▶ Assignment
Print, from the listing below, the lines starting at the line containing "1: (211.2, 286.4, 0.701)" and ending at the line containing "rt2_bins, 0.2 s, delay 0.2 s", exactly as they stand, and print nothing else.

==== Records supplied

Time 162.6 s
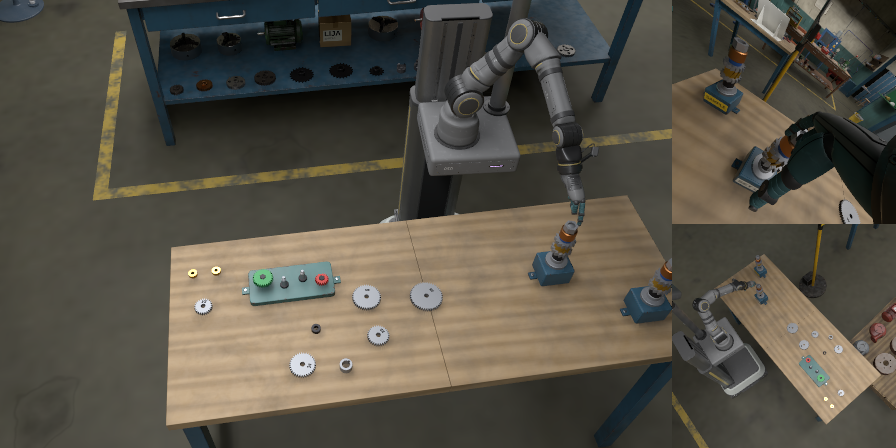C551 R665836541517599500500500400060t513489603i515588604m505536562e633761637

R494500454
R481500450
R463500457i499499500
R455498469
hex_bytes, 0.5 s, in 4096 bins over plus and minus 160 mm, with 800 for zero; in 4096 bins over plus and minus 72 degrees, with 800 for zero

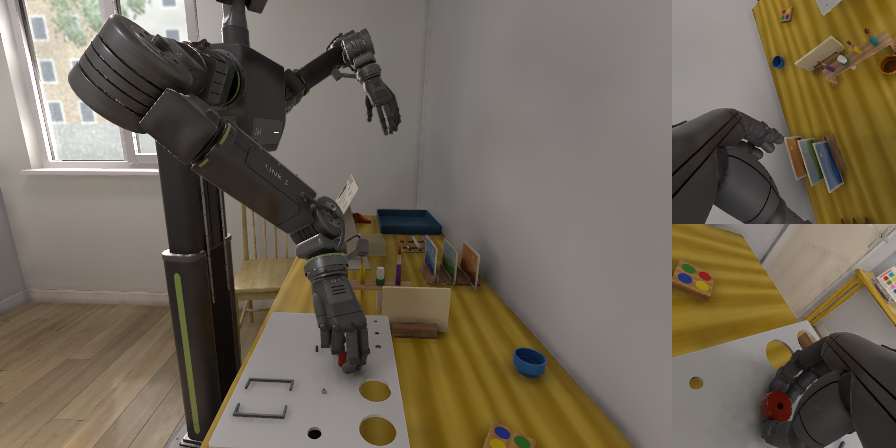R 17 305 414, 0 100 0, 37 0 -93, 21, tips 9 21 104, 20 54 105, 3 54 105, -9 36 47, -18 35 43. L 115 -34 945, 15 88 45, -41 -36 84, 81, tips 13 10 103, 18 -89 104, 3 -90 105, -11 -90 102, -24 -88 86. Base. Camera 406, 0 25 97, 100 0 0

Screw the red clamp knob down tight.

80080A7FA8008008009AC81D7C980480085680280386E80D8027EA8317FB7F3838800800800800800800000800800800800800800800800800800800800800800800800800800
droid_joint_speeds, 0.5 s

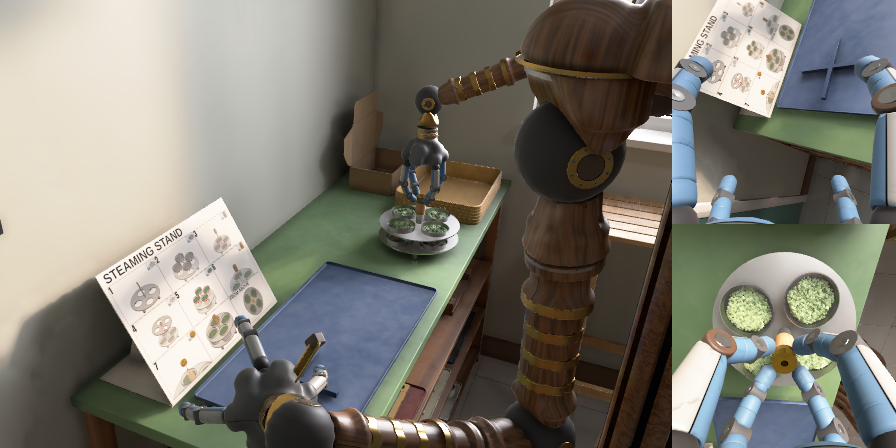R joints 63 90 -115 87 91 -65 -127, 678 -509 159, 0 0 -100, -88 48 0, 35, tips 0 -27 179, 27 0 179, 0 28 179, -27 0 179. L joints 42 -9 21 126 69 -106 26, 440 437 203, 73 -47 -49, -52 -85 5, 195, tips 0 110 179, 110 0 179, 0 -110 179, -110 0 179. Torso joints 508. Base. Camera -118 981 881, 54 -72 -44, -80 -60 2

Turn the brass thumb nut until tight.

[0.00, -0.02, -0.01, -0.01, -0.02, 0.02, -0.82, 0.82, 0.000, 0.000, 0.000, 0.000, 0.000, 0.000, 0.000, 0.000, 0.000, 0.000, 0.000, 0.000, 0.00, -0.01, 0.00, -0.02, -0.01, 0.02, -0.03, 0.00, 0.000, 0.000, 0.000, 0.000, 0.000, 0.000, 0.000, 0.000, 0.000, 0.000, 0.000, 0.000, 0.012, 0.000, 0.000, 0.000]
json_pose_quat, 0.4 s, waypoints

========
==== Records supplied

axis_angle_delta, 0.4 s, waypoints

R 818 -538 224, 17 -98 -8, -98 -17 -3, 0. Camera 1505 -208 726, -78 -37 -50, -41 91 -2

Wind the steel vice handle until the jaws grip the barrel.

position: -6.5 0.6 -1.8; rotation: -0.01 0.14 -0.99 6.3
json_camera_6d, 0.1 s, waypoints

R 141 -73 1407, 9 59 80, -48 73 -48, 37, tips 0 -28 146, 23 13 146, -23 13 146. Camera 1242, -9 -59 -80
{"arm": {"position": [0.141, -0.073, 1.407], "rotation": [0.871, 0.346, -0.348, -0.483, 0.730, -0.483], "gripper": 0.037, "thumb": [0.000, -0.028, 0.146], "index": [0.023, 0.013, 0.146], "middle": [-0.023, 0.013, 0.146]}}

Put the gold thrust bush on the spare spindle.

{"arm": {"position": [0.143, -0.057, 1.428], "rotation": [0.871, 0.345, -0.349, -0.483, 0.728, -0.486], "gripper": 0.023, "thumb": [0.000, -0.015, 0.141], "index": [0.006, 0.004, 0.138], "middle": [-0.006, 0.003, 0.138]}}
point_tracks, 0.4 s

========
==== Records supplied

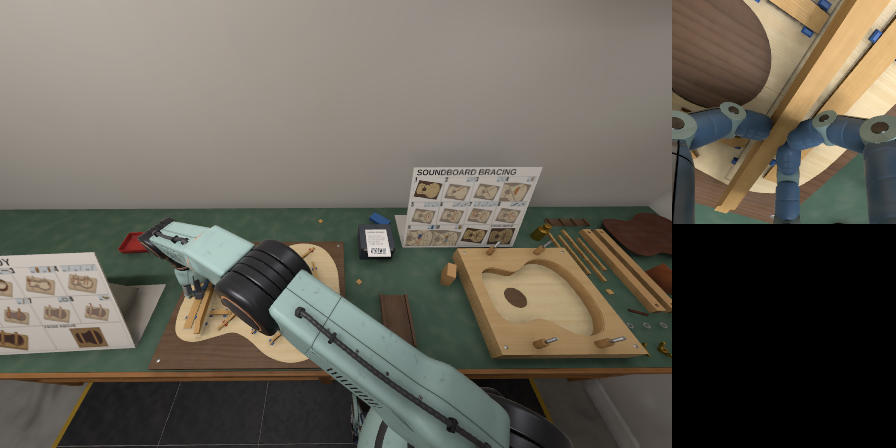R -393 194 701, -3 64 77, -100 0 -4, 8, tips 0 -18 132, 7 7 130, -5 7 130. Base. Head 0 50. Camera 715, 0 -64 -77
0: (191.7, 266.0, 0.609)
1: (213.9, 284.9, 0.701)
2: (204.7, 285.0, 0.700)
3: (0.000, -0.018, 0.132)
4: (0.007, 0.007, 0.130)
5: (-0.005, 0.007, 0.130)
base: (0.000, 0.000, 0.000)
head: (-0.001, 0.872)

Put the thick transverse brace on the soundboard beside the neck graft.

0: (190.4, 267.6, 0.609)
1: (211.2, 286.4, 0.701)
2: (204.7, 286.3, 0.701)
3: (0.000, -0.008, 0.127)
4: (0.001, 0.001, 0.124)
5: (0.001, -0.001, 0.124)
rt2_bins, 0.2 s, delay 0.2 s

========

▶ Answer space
1: (211.2, 286.4, 0.701)
2: (204.7, 286.3, 0.701)
3: (0.000, -0.008, 0.127)
4: (0.001, 0.001, 0.124)
5: (0.001, -0.001, 0.124)
rt2_bins, 0.2 s, delay 0.2 s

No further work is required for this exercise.